Лето – примерная пора года в раю
Лето – удивительный спаситель, способный позолотить даже самые унылые будни советского города, где линия горизонта – это приговор, вынесенный прямыми линиями панельных пятиэтажек. Мужское население проводит дни на заводах, а пятничные вечера – в священнодействии над стаканом; алкоголь здесь не грех, а единственный способ заставить заскрипеть застывшие шестеренки повседневности. На дворе – век двадцать первый, и в небе, словно серебряные посланцы иного мира, скользят авиалайнеры. Где-то там, на недосягаемой высоте, космонавт пьет кофе, и от этой картины, не вмещающейся в самое смелое воображение писателя, щемит сердце легкой, почти философской завистью.
А в парке – ночь. Деревья, словно задумчивые великаны, покачиваются в такт томному, теплому ветру. Я смотрю на небо, на мерцающие звезды и луну, что взирает на нас с безмолвным всезнанием. Говорят, люди уже бывали там. Мысль невероятная. Рядом, на скамейке, пристроился мой друг. Его заветная мечта – отыскать девушку, невероятно красивую и стройную, которая полюбила бы его больше всего на свете. Сейчас Стэн увлеченно пишет в блокнот. Очки его удивительно гармонируют с кудрявой шевелюрой цвета пшеницы, а прямой, аккуратный нос – наследие отца-раввина – придает лицу особую породистость и обаяние. Худощавый, невысокий, с голубыми глазами и тонкими чертами, он, словно магнит, притягивает женские взгляды. Ему двадцать, и он ни разу в жизни не прикоснулся к алкоголю.
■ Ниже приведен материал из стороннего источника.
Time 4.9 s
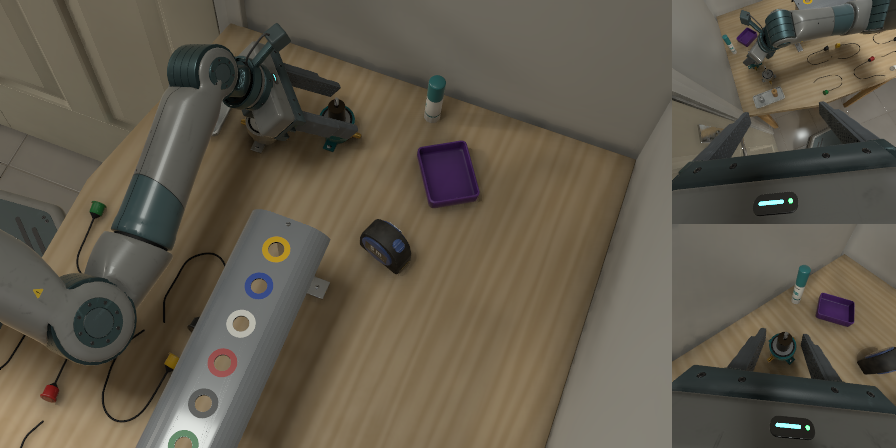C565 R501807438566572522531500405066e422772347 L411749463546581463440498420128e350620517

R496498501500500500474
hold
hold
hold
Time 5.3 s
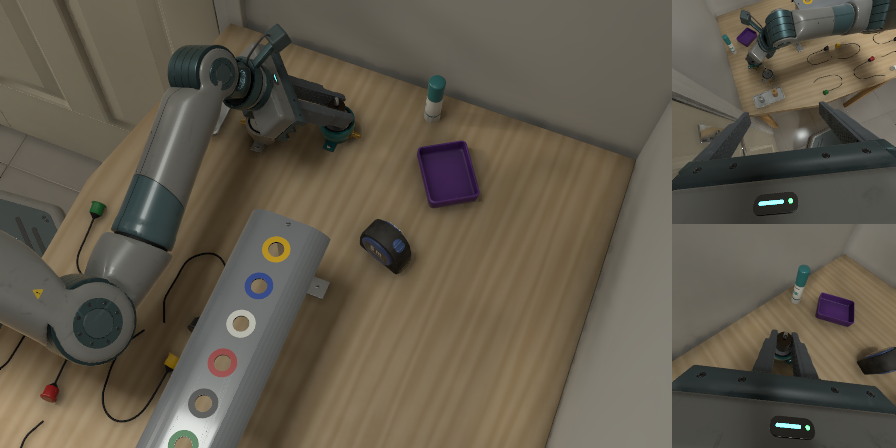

– О чем изволишь трудиться? – прерываю я его молчание. – Рассказ или стихи?
Стэн грызет гранит бухгалтерской науки, я – экономической. Если быть точнее, мы мучаемся над ними в одном колледже.
– О предателе, – отвечает он, не отрываясь от строк. – Внешность его – будто собран он из частей самых красивых мужчин мира, некий Франкенштейн. А внутри – свалка трупов, тающих от сифилиса.
– А ремесло ему какое придумал? – перебиваю я, пытаясь проникнуть в его замысел.
Еврей с щелчком закрывает блокнот и убирает его в рюкзак.
– Что?
– Я, знаешь ли, много бестселлеров проштудировал, пометки делал. Так вот, у любого стоящего персонажа должна быть профессия.
Он улыбается.
– Убийца Христа…
Мы еще долго блуждали в лабиринтах его жестоких образов, но мой еврейский брат, казалось, уже не слушал меня. Потом мы сидели у реки, наблюдая, как звезды пляшут на черной воде. А после я отправился в свою «берлогу». Комнату я снял у женщины, поначалу показавшейся мне душой-человеком, но со временем превратившейся в загадку. Комната мне по нраву: просторная, с балконом, уставленная цветами и куклами. Есть кровать и кресло. Свою квартиру я продал. После смерти мамы дядя, сделав глоток виски и грохнувшись на спину, выдавил из своей алкогольной пустоты, где не водилось даже тараканов, единственную, быть может, мудрую мысль. Платить за учебу было бы некому. Родственники едва сводят концы с концами. Так я и продал свою трешку за сто тысяч долларов. Это моя тайна. Никто из друзей о ней не ведает. Всем говорю, что деньги присылает отец из Германии, хотя, скорее всего, он уже давно почил в бозе. Я никогда его не видел.
Мама показывала его фотографии – отъявленный бездельник, взгляд простого существа. Мы брели с другом вдоль дороги, мимо темных зданий, изредка освещаемых фарами такси.
– Скоро дипломы получим, какие планы на будущее? – спрашивает меня Стен.
Найти работу, жить, плыть по течению к водопаду под названием Финал.
– Не знаю, ты же в курсе – я живу одним днем. Сейчас главное – добраться до дома и заснуть. Если повезет, проживу во сне целую мини-жизнь.
На нем были красные шорты, синяя майка и белые кроссовки. Впрочем, моде он всегда был чужд.